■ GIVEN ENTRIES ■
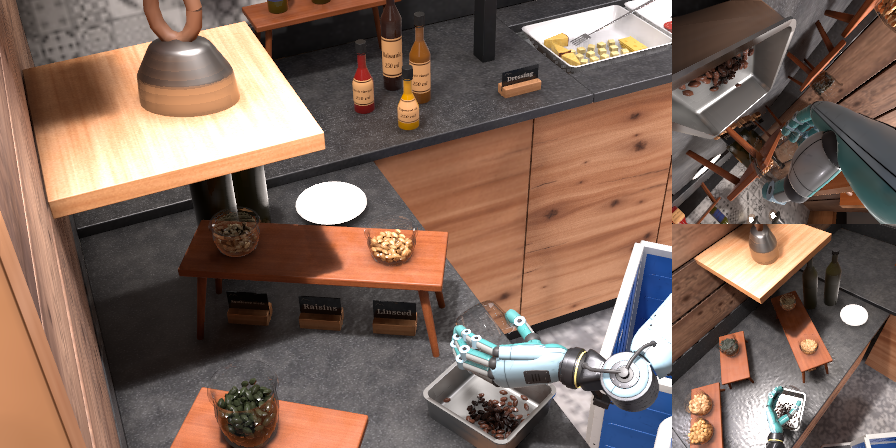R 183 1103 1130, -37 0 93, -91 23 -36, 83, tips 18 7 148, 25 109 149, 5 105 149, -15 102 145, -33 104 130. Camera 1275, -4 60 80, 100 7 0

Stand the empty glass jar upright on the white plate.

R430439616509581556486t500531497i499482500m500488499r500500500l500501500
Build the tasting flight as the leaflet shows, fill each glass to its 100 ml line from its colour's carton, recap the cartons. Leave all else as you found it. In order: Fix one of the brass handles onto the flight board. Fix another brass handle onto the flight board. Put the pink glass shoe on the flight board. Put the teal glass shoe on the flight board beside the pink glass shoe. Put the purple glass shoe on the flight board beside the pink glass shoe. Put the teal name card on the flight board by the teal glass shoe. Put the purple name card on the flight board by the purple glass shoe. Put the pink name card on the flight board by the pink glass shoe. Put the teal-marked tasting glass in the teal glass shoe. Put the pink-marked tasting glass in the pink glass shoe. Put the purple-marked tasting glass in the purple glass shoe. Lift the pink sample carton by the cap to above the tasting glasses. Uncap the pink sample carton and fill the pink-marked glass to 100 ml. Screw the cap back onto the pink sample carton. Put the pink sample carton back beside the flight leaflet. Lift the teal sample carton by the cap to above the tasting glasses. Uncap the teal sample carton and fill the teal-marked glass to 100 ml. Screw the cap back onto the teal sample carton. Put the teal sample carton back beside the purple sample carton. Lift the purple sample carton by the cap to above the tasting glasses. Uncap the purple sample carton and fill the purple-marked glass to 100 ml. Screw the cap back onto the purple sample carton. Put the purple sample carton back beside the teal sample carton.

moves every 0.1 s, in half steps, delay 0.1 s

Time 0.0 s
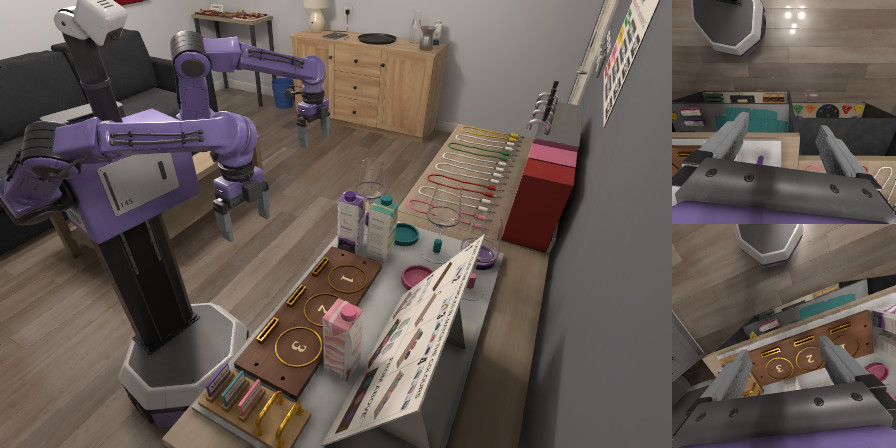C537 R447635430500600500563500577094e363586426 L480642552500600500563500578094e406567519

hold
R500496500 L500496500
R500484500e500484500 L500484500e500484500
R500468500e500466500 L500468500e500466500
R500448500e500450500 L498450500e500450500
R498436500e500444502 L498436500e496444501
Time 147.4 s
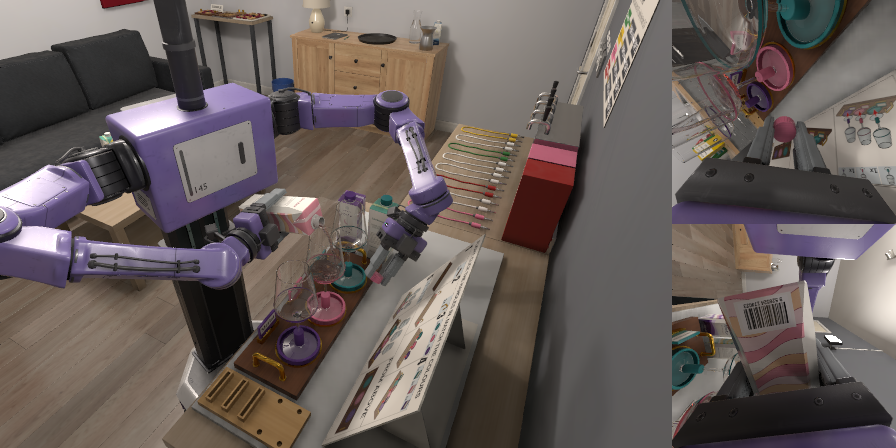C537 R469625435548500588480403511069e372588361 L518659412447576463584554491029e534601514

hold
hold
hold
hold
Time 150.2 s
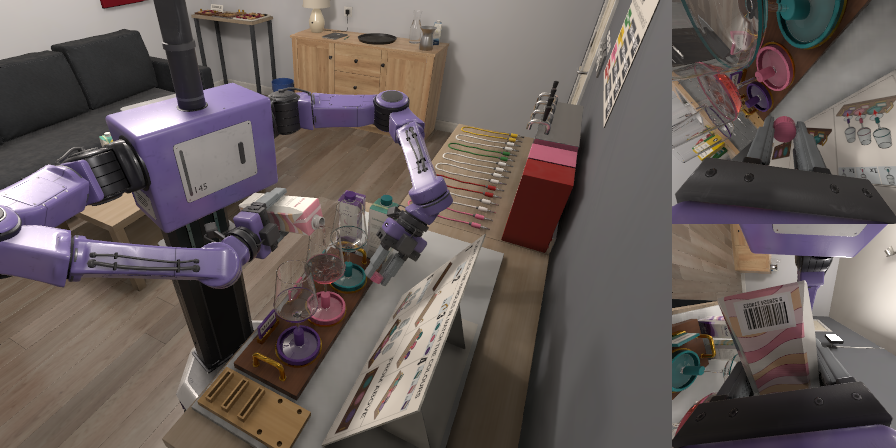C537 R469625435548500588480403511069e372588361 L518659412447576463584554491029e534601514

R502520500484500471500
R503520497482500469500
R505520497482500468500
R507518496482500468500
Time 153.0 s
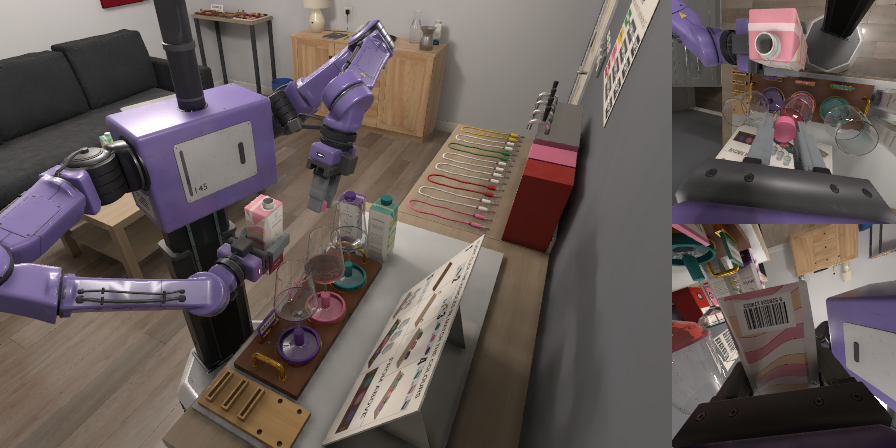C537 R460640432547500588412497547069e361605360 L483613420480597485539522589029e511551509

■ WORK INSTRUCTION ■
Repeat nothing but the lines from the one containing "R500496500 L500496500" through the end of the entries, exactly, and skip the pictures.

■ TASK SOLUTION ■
R500496500 L500496500
R500484500e500484500 L500484500e500484500
R500468500e500466500 L500468500e500466500
R500448500e500450500 L498450500e500450500
R498436500e500444502 L498436500e496444501
Time 147.4 s
C537 R469625435548500588480403511069e372588361 L518659412447576463584554491029e534601514

hold
hold
hold
hold
Time 150.2 s
C537 R469625435548500588480403511069e372588361 L518659412447576463584554491029e534601514

R502520500484500471500
R503520497482500469500
R505520497482500468500
R507518496482500468500
Time 153.0 s
C537 R460640432547500588412497547069e361605360 L483613420480597485539522589029e511551509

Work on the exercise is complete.